チェリストの片山さんは、演奏中に突然、お花畑でも見えたかのように、お一人でにんまりされるのだ。

ま、まさか片山さんもKeipyanの類友で妖精系だったのか。

「片山さんのファンが多い」という話が急に腑に落ちてきた。

これは・・・ギャップ萌え・・・?


「次の曲は、火曜サスペンスのラストシーンでちょうど船越英一郎さんが崖の上で、待て!!!早まるんじゃない!!!と叫んでいるところでよく流れていて・・・ちょっと曲の雰囲気が変わるところでは、昼ドラのドロドロした感じの・・・・」

「続いての曲は再び皆さんをどん底に突き落とす感じに・・・・」


デスメタルか何かなのか?と思われるようなKeipyanのコメントを間に挟みつつ、美しいクラッシック演奏は続いた。
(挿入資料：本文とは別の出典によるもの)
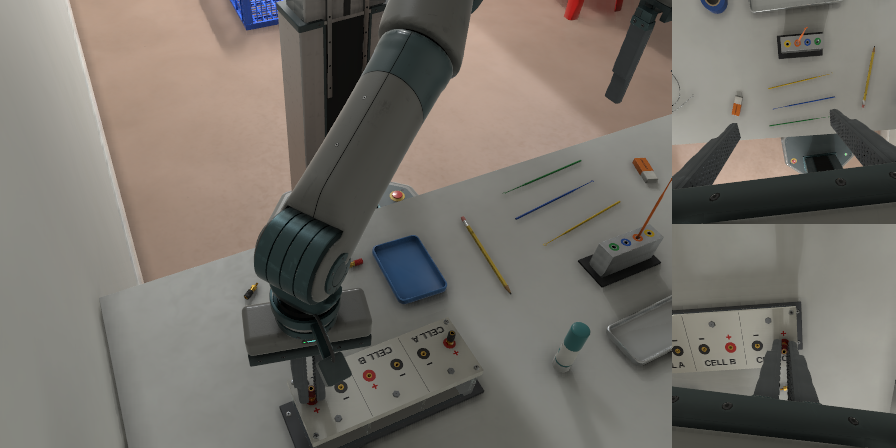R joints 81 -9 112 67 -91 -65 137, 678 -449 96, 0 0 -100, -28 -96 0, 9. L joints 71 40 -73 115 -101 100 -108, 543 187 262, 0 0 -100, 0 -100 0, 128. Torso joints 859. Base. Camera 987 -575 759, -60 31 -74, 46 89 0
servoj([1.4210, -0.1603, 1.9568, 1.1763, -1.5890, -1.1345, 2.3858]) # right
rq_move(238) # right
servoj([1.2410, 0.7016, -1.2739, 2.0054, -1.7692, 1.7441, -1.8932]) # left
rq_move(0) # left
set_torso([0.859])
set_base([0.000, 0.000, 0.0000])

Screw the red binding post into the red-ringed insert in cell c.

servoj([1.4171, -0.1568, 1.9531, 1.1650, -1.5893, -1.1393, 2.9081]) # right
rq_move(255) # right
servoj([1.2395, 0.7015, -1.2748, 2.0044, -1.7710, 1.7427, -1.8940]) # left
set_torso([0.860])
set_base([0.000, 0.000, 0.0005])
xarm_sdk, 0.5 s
執拗に地獄のような暗さを強調するKeipyanのコメントが投入され、お客さんは大丈夫なのかやや心配になり観客の方々の表情を確認するも真剣にコンサートに聴き入っておられる方ばかりだった。

一方、片山さんは、そんなKeipyanと一緒に、ふわふわニコニコしている。

色んな意味でシュールすぎるクラシックコンサートだが、お二人の演奏が優しく美しいために、カオスが無色透明化されたのだろう。